Scaling And Generalizing Variational Inference
We welcome David Blei of Columbia University, who is giving two talks at UMass on both Thursday, 11/19 (more technical, for a stat/ML audience) and Friday, 11/20 (for a broader audience). This announcement is about his Thursday talk at MLFL.
Latent variable models have become a key tool for the modern statistician, letting us express complex assumptions about the hidden structures that underlie our data. Latent variable models have been successfully applied in numerous fields.
The central computational problem in latent variable modeling is posterior inference, the problem of approximating the conditional distribution of the latent variables given the observations. Posterior inference is central to both exploratory tasks and predictive tasks. Approximate posterior inference algorithms have revolutionized Bayesian statistics, revealing its potential as a usable and general-purpose language for data analysis.
Bayesian statistics, however, has not yet reached this potential. First, statisticians and scientists regularly encounter massive data sets, but existing approximate inference algorithms do not scale well. Second, most approximate inference algorithms are not generic; each must be adapted to the specific model at hand.
In this talk I will discuss our recent research on addressing these two limitations. I will describe stochastic variational inference, an approximate inference algorithm for handling massive data sets. I will demonstrate its application to probabilistic topic models of text conditioned on millions of articles. Then I will discuss black box variational inference. Black box inference is a generic algorithm for approximating the posterior. We can easily apply it to many models with little model-specific derivation and few restrictions on their properties. I will demonstrate its use on a suite of nonconjugate models of longitudinal healthcare data.
This is joint work based on these two papers:
M. Hoffman, D. Blei, J. Paisley, and C. Wang. Stochastic variational inference. Journal of Machine Learning Research, 14:1303-1347.
R. Ranganath, S. Gerrish, and D. Blei. Black box variational inference. Artificial Intelligence and Statistics, 2014.

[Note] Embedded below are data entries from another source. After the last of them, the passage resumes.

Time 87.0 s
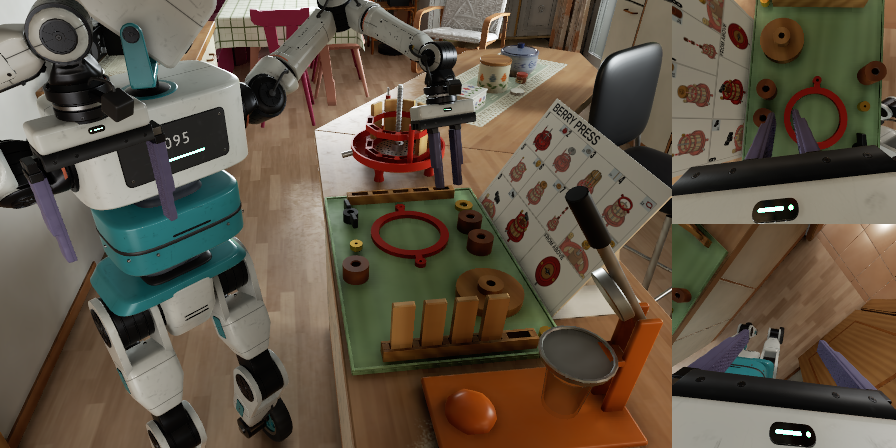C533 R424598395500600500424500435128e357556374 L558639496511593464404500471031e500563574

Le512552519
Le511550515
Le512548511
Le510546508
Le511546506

David Blei is a Professor of Statistics and Computer Science at Columbia University, and a member of the Columbia Data Science Institute. His research is in statistical machine learning, involving probabilistic topic models, Bayesian nonparametric methods, and approximate posterior inference algorithms for massive data. He works on a variety of applications, including text, images, music, social networks, user behavior, and scientific data. David has received several awards for his research, including a Sloan Fellowship (2010), Office of Naval Research Young Investigator Award (2011), Presidential Early Career Award for Scientists and Engineers (2011), Blavatnik Faculty Award (2013), and ACM-Infosys Foundation Award (2013).